Returns a ggplot network visualization showing the relationship between terms in a text variable and any group variable in the data, byway of counting the most frequently used terms in conjunction with each class of the group variable.

Details

The main idea of this function is to help identify which groups have similar terms associated with them - big nodes will placed close by to the other big nodes they share terms with, if a big node shares no other terms with another big node they will be placed far apart.

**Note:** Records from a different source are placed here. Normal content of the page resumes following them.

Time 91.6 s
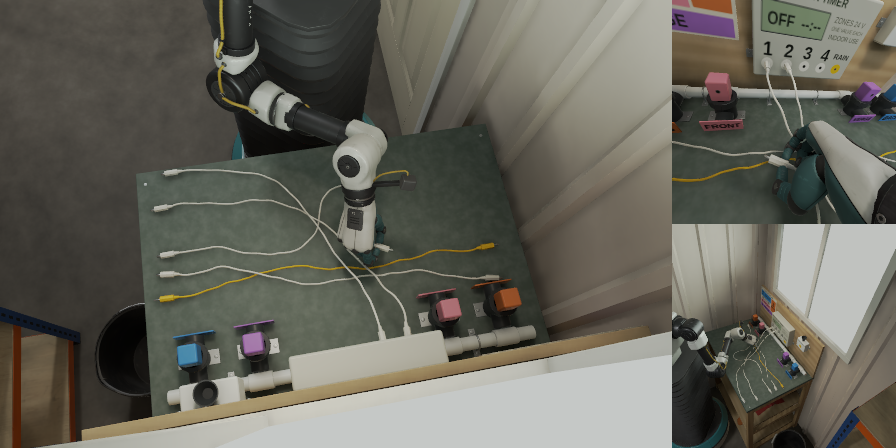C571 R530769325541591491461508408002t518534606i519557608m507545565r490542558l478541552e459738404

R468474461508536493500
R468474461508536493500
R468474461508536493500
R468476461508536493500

It's important to communicate how many of the top terms have been selected for, as if the term "happy" is #18 for group 1, and #21 for group 2, and our cut off point was 20, we may falsely assume that "happy" is not a term shared by both groups. Looking further down the list (setting n_terms to 30-40) to strengthen any inferences made is recommended.

Examples

set.seed(1)
viz_group_terms_network(data = ParseR::sprinklr_export,
group_var = Sentiment,
text_var = Message,
n_terms = 20,
text_size = 4,
with_ties = FALSE,
group_colour_map = NULL,
terms_colour = "black",
selected_terms = NULL,
selected_terms_colour = "black")
#> Warning: Removed 27 rows containing missing values or values outside the scale range
#> (`geom_point()`).


# To add group colour
sentiment_colours <- c("NEGATIVE" = "#8b0000",
"NEUTRAL" = "grey45", 
"POSITIVE" = "#008b00")

set.seed(1)
viz_group_terms_network(data = ParseR::sprinklr_export,
group_var = Sentiment, 
text_var = Message,
n_terms = 20, text_size = 4,
with_ties = FALSE,
group_colour_map = sentiment_colours,
terms_colour = "black",
selected_terms = NULL,
selected_terms_colour = "black")
#> Warning: Removed 27 rows containing missing values or values outside the scale range
#> (`geom_point()`).


# To supply selected terms and colour them differently
selected_terms <- c("hispanic", "heritage", "month")

set.seed(1)
viz_group_terms_network(data = ParseR::sprinklr_export,
group_var = Sentiment,
text_var = Message,
n_terms = 20,
text_size = 4,
with_ties = FALSE,
group_colour_map = sentiment_colours,
terms_colour = "grey70",
selected_terms = selected_terms,
selected_terms_colour = "black")
#> Warning: Removed 27 rows containing missing values or values outside the scale range
#> (`geom_point()`).


plot <-viz_group_terms_network(data = ParseR::sprinklr_export,
group_var = Sentiment,
text_var = Message,
n_terms = 20,
text_size = 4,
with_ties = FALSE,
group_colour_map = sentiment_colours,
terms_colour = "grey70",
selected_terms = selected_terms,
selected_terms_colour = "black")